Ever since gaining foresight abilities, my intuition had improved. Even without a hologram appearing before my eyes, I could sense that much.
“Is it about the wrong acquisition plan?”
“I don’t think so. The direction seems right, but the method feels off.”
As much as it would be convenient to display something like ‘Top 20 Investment Picks’ as a hologram, based on the patterns I’ve seen so far, it doesn’t seem likely.
“Deciding on the company to acquire is one thing, but how you take over the stake is also an issue.”
Buying controlling interests or treasury shares in a block deal format is relatively better. However, purchasing shares on the open market presents its own set of problems.
The large conglomerates with market capitalization in the tens of trillions won’t pose any problems, but for companies with market capitalization below 1 trillion won, as soon as we buy shares, the stock price will skyrocket, and conversely, if we sell, the stock price will plummet repeatedly.
It’s like how nothing happens when a rabbit goes into a lake, but when an elephant goes in, the water overflows, and when it comes out, the water level drops.
Taekgyu’s expression showed astonishment upon hearing me speak.

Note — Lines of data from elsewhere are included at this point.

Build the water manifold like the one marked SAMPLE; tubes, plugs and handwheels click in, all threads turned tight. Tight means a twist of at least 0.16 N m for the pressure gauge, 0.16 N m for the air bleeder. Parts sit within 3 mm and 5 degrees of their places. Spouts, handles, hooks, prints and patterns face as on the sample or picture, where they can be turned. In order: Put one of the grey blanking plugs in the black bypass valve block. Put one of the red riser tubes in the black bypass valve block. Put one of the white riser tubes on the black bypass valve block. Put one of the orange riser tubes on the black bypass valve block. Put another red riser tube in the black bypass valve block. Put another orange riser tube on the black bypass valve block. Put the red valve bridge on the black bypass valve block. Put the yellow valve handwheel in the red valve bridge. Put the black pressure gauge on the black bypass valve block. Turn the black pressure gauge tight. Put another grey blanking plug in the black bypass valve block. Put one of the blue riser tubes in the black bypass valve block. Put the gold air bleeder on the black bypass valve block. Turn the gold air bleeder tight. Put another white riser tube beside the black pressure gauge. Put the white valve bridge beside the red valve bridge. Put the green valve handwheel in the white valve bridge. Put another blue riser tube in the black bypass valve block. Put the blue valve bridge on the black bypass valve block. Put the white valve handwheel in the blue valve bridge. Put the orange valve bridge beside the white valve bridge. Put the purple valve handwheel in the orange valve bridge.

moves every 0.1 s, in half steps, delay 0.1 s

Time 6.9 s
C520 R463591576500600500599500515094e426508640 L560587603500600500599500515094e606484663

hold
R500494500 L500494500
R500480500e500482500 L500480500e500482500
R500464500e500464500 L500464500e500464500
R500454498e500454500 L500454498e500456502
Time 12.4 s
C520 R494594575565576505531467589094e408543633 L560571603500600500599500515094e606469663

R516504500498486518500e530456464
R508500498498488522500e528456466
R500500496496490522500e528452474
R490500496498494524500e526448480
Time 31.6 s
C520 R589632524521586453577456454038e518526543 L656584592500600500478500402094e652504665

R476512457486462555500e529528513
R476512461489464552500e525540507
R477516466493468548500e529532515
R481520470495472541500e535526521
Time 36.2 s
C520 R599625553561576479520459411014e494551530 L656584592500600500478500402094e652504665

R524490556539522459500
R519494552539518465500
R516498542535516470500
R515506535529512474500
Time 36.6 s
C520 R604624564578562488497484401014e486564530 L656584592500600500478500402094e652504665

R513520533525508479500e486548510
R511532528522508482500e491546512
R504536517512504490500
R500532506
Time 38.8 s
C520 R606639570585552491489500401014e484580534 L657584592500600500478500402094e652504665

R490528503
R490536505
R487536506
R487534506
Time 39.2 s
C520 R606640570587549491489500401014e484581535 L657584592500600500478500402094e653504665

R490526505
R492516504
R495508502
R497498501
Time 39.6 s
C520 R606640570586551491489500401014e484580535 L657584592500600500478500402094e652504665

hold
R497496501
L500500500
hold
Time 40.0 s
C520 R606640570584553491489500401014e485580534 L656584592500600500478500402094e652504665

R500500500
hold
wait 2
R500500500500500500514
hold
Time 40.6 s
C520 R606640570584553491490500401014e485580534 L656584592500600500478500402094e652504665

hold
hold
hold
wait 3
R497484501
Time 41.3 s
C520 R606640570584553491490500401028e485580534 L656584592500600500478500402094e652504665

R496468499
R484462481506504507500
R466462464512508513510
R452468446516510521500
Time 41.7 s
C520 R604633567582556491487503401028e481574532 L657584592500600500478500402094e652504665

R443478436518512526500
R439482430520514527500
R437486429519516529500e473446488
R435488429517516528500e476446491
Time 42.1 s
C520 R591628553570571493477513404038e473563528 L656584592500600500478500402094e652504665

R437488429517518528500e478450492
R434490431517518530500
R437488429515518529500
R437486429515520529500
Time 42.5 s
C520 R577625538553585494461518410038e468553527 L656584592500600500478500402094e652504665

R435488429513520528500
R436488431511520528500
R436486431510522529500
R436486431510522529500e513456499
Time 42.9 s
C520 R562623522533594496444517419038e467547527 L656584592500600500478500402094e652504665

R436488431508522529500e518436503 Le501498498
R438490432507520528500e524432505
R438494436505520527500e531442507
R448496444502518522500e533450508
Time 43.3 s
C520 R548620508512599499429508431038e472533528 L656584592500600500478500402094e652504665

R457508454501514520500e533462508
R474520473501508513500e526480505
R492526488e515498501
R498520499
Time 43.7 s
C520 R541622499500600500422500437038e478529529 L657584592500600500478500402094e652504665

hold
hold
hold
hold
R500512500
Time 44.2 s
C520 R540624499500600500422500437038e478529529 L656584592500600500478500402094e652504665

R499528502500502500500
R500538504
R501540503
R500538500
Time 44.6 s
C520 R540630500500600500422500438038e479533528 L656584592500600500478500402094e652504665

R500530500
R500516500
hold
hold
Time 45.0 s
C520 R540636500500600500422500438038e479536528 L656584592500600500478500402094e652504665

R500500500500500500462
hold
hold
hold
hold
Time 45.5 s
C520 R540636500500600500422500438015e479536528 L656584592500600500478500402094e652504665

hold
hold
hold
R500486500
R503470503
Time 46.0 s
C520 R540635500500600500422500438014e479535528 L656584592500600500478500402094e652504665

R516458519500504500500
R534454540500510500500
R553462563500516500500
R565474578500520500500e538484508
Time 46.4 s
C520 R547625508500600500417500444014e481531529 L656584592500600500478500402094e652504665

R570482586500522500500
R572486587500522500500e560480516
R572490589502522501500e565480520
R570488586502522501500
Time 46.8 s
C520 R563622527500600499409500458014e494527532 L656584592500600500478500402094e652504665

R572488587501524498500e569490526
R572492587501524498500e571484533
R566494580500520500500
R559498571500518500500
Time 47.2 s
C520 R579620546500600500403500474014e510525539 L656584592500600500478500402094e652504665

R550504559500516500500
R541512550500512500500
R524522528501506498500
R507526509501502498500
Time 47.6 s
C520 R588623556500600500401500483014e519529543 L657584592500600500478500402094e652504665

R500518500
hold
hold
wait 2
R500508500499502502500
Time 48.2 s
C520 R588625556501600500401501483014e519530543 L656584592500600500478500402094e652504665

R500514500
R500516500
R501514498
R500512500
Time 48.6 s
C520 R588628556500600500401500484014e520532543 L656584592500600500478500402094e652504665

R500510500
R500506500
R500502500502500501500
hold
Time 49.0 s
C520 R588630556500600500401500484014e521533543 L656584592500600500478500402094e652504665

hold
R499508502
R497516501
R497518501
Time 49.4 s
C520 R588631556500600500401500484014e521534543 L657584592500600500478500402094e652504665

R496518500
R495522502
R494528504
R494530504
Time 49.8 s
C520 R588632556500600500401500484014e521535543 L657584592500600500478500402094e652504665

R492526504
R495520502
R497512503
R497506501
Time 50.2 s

“There’s nothing easy, is there?”
“I know, right.”
As the size of the funds grows, management becomes more difficult.
Taekgyu seemed to have a thought.
“Oh! What about foreign stocks? There are many great companies like Apple and Google. There are also emerging markets like Vietnam, India, and China.”
It was such a good opinion that it was hard to believe it came out of his mouth.
The Korean market cannot be compared to the global market. By looking towards the world, we might find more opportunities.
“It’s something worth considering. But there should be a certain route for that too.”
“Why not hire a finance professional who knows about foreign affairs?”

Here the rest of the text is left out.